Nivèlement par le bas ? Enfermement dans sa position ? Pas du tout. Quand des apprentissages font sens, entre autres parce qu’ils s’appuient (sans y camper) sur de possibles fiertés, on va plus loin. Quand les enseignants, formés à cela, peuvent tenir compte des approches propres à un milieu, un autre travail se réalise que s’il se fait dans le mélange de tout et tous. Il y a aussi une force de l’« entre semblables » qui peut rendre des audaces possibles : s’autoriser à apprendre et même à devenir différent. Pas facilement, mais quand même… Une de mes recherches a été de voir comment, avec quoi, accompagner les nécessaires ruptures lorsqu’on passe des sociocultures familiales aux sociocultures scolaires.
Ce « oui et non » veut simplement mettre en avant la nécessité d’autres politiques que la promotion de la mixité sociale : « Donner aux écoles en discrimination positive des moyens suffisants pour donner à tous l’envie de les fréquenter » [7]… et chercher donc ce que sont ces moyens suffisants. Selon Philippe MEIRIEU [8], la mixité « exigerait la fondation d’une “école commune”, une véritable “politique d’éducation prioritaire” (…), un véritable accompagnement, des locaux adaptés pour aider vraiment les écoles situées dans les quartiers pauvres et une vraie politique de la ville permettant de repenser en même temps la question de l’habitat, du tissu social et économique de proximité, des transports. Plus notre ambition nous amène à vouloir faire réussir les élèves les plus fragiles, plus cela demande d’efforts et coute cher. (…) On veut bien à la rigueur payer pour que “les pauvres” fassent des études, mais à condition que cela ne coute pas plus cher (et si possible moins) que les études des “riches”. Et nous continuons à arroser là où c’est mouillé. »

notes:

[1Ph. MEIRIEU, Cesser d’arroser là où c’est mouillé, Le café pédagogique, déc. 2010.

[2Voir J. BERNARDIN, De la maison à l’école, Cahiers pédagogiques n° 486, jan. 2011

[3C. PASSERIEUX, Réussir dès l’école maternelle, Échec à l’Échec n° 160, mars 2003.

[4Expression du Cresas citée par J.Y. ROCHEX, Le devenir de la politique d’éducation prioritaire, excellence pour les uns, renoncement et mesures sécuritaires pour les autres ?, Agence Éducation Formation, oct. 2010.

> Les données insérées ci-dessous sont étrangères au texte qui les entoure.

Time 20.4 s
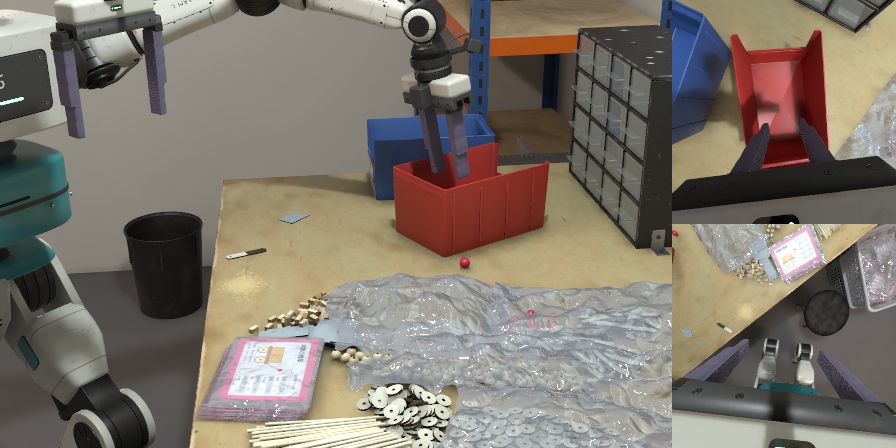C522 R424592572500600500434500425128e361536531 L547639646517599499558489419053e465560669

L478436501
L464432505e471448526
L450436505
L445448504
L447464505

[5Autre chose que les saupoudrages et l’investissement ridicule (même pas 1 % du budget enseignement) de la Communauté française.

[6V. DE GAULEJAC, Les sources de la honte, Desclée de Brouwer, 1996.

[7P. CHARDOME, président de la CGSP enseignement, le Soir du 15 mars 2011.

[8Ph. MEIRIEU, Cesser d’arroser là où c’est mouillé, Le café pédagogique, déc. 2010.